The results in Table 2 and Figure 1 reveal that the models (PISAM, PISAR, and PISAS) perform quite robustly for each target. When Table 2 is examined, the majority of the Precision, Recall, and F1-Score values on a class basis are above 0.90, and in some cases (e.g., PISAS- Low Recall = 1.00) is close to perfect. Even in the medium classes (e.g., PISAR- Medium F1 = 0.93), the performance is satisfactory. In the general performance metrics in Figure 1, Train Acc is 1.0 and Test Acc is 0.93–0.95, indicating good generalization ability of the model. The ROC-AUC being in the 0.98–1.00 band reinforces the very high discrimination power. The close agreement between Macro Avg and Weighted Avg (≈0.93–0.95) indicates that the model maintains strong performance despite class imbalance. These results are quite promising for practical applications with SHAP and generally demonstrate a successful model output.

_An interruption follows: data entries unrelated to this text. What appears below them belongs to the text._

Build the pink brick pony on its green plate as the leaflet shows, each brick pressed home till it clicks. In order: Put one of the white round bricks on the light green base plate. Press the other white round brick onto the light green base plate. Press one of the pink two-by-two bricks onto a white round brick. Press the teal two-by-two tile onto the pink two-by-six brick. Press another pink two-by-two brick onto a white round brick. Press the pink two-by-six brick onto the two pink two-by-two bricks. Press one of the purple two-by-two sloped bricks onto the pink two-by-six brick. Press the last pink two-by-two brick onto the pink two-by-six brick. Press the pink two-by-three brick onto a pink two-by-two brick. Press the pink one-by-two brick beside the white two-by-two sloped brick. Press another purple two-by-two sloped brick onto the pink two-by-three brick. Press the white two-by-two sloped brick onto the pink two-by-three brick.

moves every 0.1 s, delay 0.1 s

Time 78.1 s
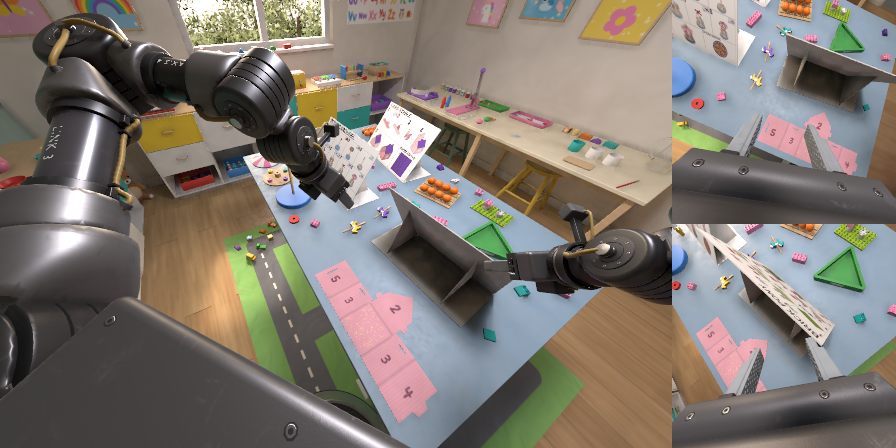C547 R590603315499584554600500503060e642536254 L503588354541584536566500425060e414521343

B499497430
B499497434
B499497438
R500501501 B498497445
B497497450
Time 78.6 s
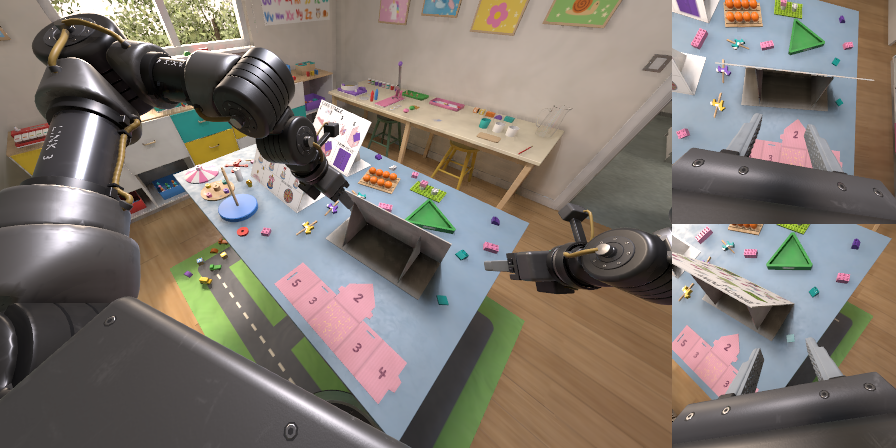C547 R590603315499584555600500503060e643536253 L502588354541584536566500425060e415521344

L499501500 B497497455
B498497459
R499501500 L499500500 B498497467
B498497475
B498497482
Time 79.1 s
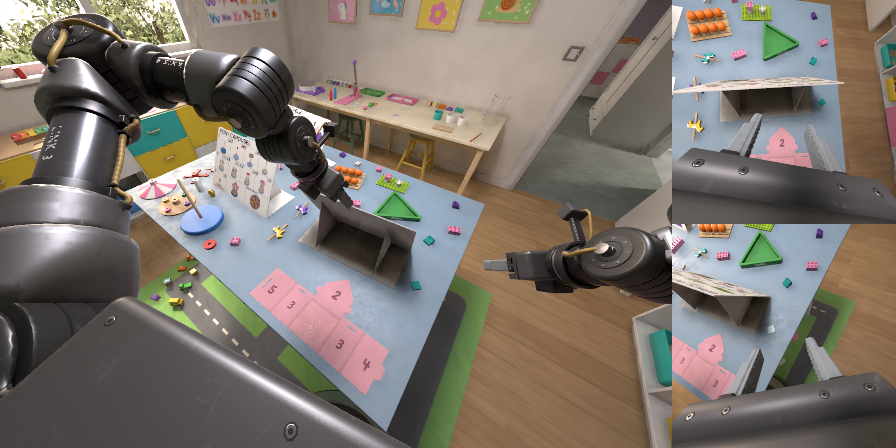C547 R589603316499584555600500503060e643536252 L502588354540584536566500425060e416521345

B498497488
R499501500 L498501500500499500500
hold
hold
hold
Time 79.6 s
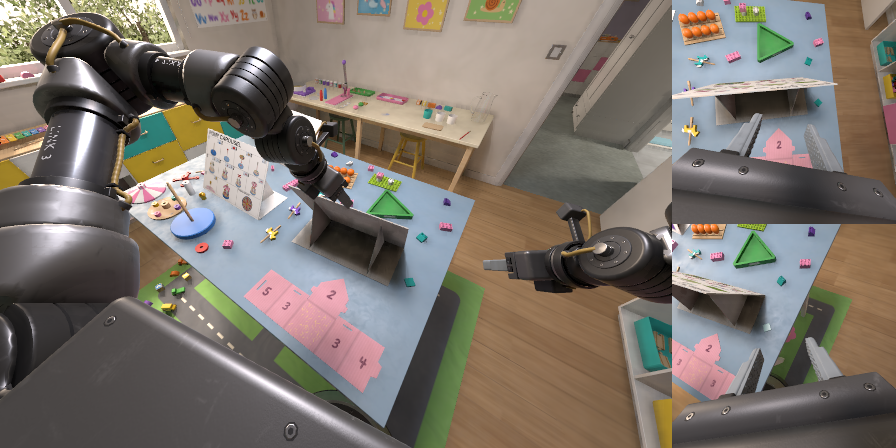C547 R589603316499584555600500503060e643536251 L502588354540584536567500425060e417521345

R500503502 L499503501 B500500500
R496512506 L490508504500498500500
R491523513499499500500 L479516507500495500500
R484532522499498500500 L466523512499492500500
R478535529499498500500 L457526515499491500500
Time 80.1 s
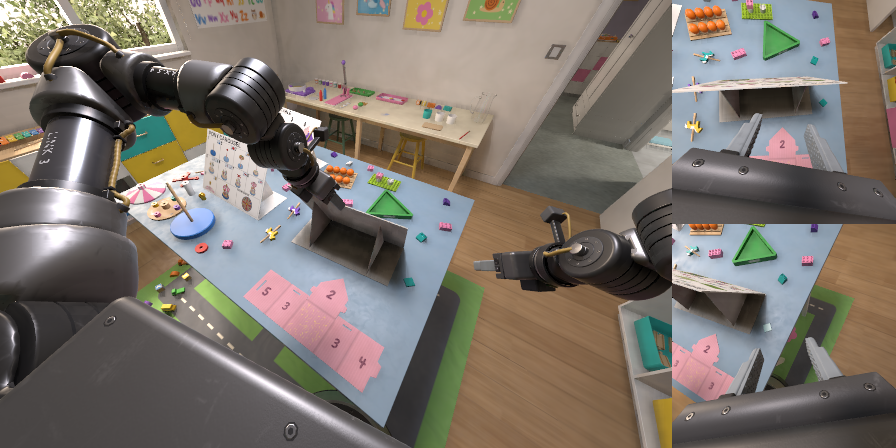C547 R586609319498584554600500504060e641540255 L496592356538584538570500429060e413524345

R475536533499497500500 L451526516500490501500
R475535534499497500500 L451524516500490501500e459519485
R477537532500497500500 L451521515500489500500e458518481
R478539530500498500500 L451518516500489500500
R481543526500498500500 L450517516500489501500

5.3. Class-Distinct SHAP Feature Importance Analysis

Figure 2a shows that the strongest determinants of the model for PISAM are governance indicators. The “Voice and Accountability (VA)” and “Control of Corruption (CoC)” features have the highest total SHAP values and are more dominant than the economic indicators (e.g., GDP). In addition, the fact that political stability (PS) and regional location signals (e.g., RCAT_EU) are in the top rankings indicates that not only economic capacity but also institutional quality, stability, and specific regional clusters are used to explain PISAM levels. This indicates that class differences in PISAM are decomposed along the axis of “institutional core + contextual location”. Figure 2b shows that for PISAR, VA and CoC are again in the first place, but this time, economic scale (GDP) and welfare level (GDPPC) come into play more prominently. This structure suggests that the PISAR result is sensitive to both institutional qualities and economic capacity together. In other words, it implies that high PISAR values are associated with the combination of “good governance + high income”. Figure 2c reiterates the importance of governance indicators (VA, CoC) for PISAS, but here the regional category features (e.g., RCAT_EU, RCAT_AO) are in the first place. This shows that the PISAS scores systematically decompose across geographical blocks and that the model actively exploits this regional structure. Furthermore, the contribution of indicators related to political stability (PS) and democracy (DEM) appears particularly evident in the decomposition of middle-class populations.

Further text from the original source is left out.